Les pauses silencieuses d’hésitation, quant à elles, tendent à être distribuées à
l'intérieur de syntagmes ou associées à des hésitations sonores. Ces pauses sont
étroitement liées à l'encodage et ont un rôle important dans les activités de
planification de la parole (Goldman-Eisler, 1968). Elles dépendent du degré de
spontanéité du message (Goldman-Eisler, 1968; Grosjean et Deschamps, 1973;
Kowal, O'Connell et Sabin, 1975, et O'Connell et Kowal, 1972). de la rareté du
mot et du niveau d'abstraction du mot (Beattie et Butterworth, 1979). Elles
apportent des informations précieuses sur l'acquisition des structures temporelles
de la langue maternelle (O' Connell et Kowal, 1972 ; Kowal, O'Connell et Sabin,
1975) ou étrangère (Duez et Le Douaron, 1991).

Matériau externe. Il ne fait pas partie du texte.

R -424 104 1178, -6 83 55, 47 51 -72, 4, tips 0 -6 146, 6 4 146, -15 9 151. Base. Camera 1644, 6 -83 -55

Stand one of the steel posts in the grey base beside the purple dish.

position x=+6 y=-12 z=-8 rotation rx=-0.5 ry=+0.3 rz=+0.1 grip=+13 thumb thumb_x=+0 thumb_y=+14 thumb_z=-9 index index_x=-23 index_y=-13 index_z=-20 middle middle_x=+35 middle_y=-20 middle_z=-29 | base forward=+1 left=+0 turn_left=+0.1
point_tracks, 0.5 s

Les pauses ont aussi pour fonction de structurer l’énoncé. Elles font partie du
contour intonatif au même titre que la fréquence fondamentale, l'intensité et la
durée syllabique et vocalique (Dell, 1984; Karcevski, 1931; Rossi, 1981). Leur
durée et leur fréquence sont étroitement liées à l'organisation syntaxique de
l'énoncé (Cooper et Paccia-Cooper, 1980; Duez, 1982; Grosjean, Grosjean et
Lane, 1979; Gee et Grosjean, 1983; Goldman-Eisler, 1968). A la hiérarchie des
constituants correspond la hiérarchie des durées des pauses et des syllabes
finales (Cooper et Paccia-Cooper, 1980; Selkirk, 1984).

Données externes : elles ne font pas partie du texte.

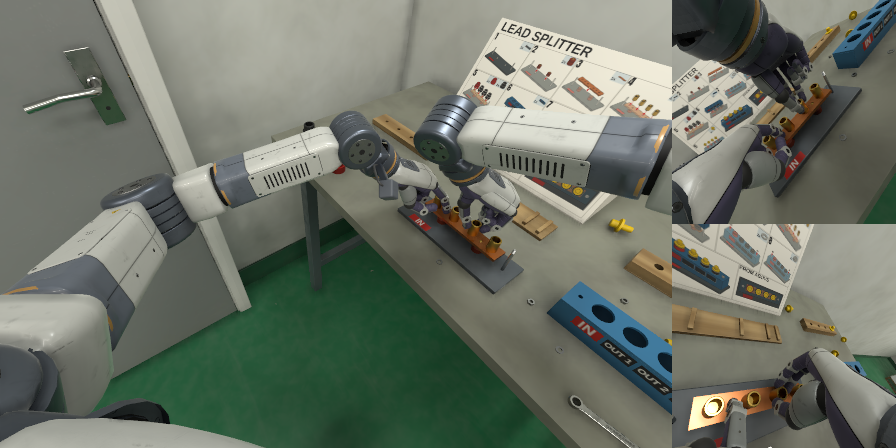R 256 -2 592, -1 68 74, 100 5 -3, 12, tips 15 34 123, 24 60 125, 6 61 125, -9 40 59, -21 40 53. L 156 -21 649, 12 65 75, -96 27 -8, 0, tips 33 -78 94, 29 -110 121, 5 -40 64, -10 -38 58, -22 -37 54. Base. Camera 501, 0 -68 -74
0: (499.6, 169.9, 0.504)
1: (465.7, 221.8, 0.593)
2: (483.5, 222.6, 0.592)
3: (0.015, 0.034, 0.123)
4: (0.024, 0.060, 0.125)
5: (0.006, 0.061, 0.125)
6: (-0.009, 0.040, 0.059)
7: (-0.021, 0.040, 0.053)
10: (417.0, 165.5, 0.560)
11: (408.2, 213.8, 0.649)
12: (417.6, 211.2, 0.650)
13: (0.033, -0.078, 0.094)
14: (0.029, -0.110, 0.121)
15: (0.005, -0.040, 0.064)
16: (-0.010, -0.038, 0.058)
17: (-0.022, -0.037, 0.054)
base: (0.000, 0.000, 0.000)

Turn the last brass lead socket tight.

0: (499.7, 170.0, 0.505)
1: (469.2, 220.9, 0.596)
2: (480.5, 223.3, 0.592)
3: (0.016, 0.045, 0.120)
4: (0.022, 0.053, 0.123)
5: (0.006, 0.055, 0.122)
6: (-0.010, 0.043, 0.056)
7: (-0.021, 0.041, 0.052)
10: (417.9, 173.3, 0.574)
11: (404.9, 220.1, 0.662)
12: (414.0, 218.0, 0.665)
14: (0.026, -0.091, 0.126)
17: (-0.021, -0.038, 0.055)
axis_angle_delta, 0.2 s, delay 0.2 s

La durée, la fréquence et la distribution et la fonction des pauses dépendent
aussi du style du message. Les pauses d’hésitation sont fréquentes dans les
messages spontanés. Dans les messages dits en public, pas ou peu d’hésitation,
mais des pauses grammaticales ou stylistiques fréquentes et longues (Voir pour
le français les travaux de Duez, 1982, 1991; Grosjean et Deschamps; Lucci,
1983). Distribuées aux frontières syntaxiques, ces pauses permettent d'atteindre à
une communication idéale (Goldman-Eisler (1968). Localisées à l'intérieur d'un
syntagme, elles sont inattendues et donnent au mot qu'elles précèdent son poids
sémantique maximum. Ces pauses sont aussi appelées pauses ‘rhétoriques’.
Au sein d’un même style de parole, on peut observer des différences dans la
durée et la fréquence des pauses. Ces différences peuvent être liées à la
personnalité du locuteur (Scherer, 1979a), et à son état psychologique (1979b).
Elles peuvent aussi refléter la place du locuteur dans la hiérarchie sociale et la
distance sociale et physique qui séparent les différents participants. Les pauses
permettent de simuler cette distance, elles ont alors une fonction symbolique.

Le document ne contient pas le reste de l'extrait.